Kornwestheim Zwischen den Gleisen des Kornwestheimer Rangierbahnhofs entsteht neuer Lebensraum für bedrohte Tierarten und seltene Pflanzen. Von Gaby Mayer-Grum

Früh am Morgen habe er sie gesehen, erzählt Hubert Laufer mit leuchtenden Augen. Auf einem Stein, der angenehm warm, aber noch nicht zu heiß gewesen sein muss, habe sie sich die Sonne auf die in Brauntönen schimmernde Haut scheinen lassen. Nachdem sie die richtige "Betriebstemperatur" erreicht hatte, machte sich die scheue Dame allerdings davon.

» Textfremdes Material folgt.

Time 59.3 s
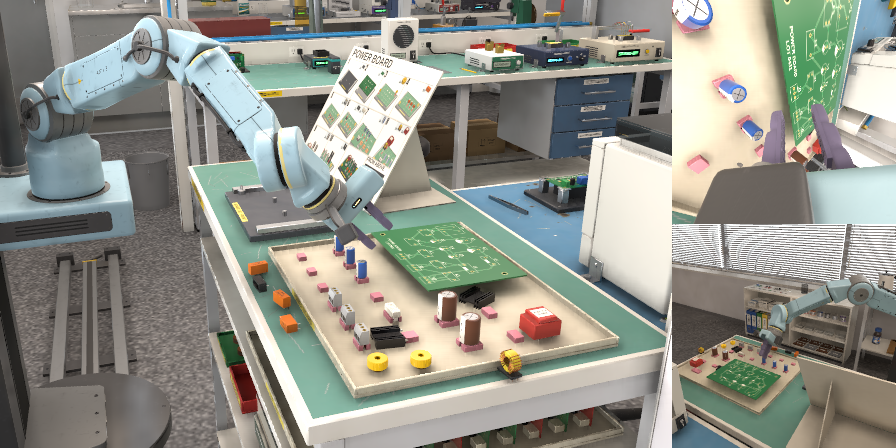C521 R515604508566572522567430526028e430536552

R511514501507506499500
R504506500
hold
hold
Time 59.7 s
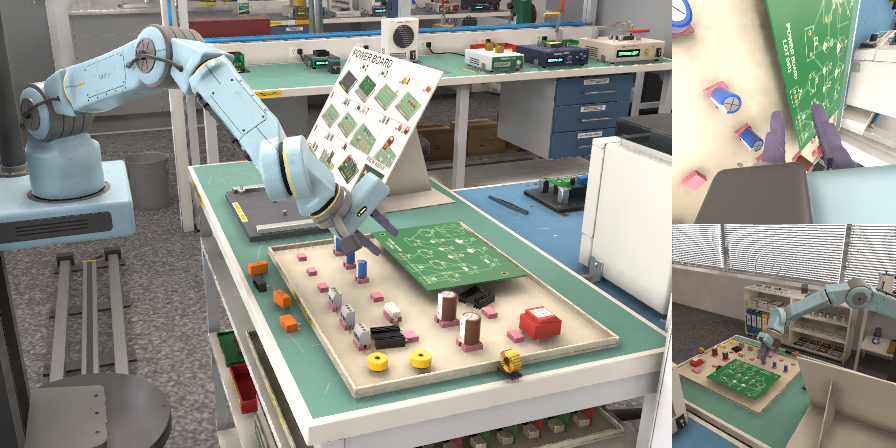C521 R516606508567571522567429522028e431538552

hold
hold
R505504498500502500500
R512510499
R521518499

Vielleicht auf die Suche nach leckeren Frühstücksinsekten und später zu einem Schläfchen im kühlen Schatten der Sträucher. Jetzt, um die Mittagszeit, lässt die Zauneidechse nicht einmal mehr die Spitze ihres Schwanzes sehen - viel zu heiß ist es dem wechselwarmen Tier in der Sonne geworden.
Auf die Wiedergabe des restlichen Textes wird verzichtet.